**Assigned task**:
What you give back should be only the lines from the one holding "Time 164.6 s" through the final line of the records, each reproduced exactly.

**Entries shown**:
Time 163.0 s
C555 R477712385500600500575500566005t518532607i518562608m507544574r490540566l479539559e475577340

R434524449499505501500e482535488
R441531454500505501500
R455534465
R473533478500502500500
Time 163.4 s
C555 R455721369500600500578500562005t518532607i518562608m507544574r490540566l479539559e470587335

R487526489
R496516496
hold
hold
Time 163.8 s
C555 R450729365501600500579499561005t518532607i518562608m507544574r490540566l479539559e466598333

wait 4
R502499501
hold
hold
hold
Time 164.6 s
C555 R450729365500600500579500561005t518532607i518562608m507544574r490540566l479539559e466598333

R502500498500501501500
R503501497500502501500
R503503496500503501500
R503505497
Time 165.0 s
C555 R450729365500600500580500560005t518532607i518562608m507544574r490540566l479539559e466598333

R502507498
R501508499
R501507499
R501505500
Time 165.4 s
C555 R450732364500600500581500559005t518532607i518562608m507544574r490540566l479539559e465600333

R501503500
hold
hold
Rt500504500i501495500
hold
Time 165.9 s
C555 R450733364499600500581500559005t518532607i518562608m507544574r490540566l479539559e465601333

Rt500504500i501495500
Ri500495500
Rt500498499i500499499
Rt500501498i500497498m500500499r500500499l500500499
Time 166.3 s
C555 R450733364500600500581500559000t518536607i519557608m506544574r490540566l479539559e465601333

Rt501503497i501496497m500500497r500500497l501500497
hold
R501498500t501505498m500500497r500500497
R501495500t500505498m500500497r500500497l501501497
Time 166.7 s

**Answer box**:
Time 164.6 s
C555 R450729365500600500579500561005t518532607i518562608m507544574r490540566l479539559e466598333

R502500498500501501500
R503501497500502501500
R503503496500503501500
R503505497
Time 165.0 s
C555 R450729365500600500580500560005t518532607i518562608m507544574r490540566l479539559e466598333

R502507498
R501508499
R501507499
R501505500
Time 165.4 s
C555 R450732364500600500581500559005t518532607i518562608m507544574r490540566l479539559e465600333

R501503500
hold
hold
Rt500504500i501495500
hold
Time 165.9 s
C555 R450733364499600500581500559005t518532607i518562608m507544574r490540566l479539559e465601333

Rt500504500i501495500
Ri500495500
Rt500498499i500499499
Rt500501498i500497498m500500499r500500499l500500499
Time 166.3 s
C555 R450733364500600500581500559000t518536607i519557608m506544574r490540566l479539559e465601333

Rt501503497i501496497m500500497r500500497l501500497
hold
R501498500t501505498m500500497r500500497
R501495500t500505498m500500497r500500497l501501497
Time 166.7 s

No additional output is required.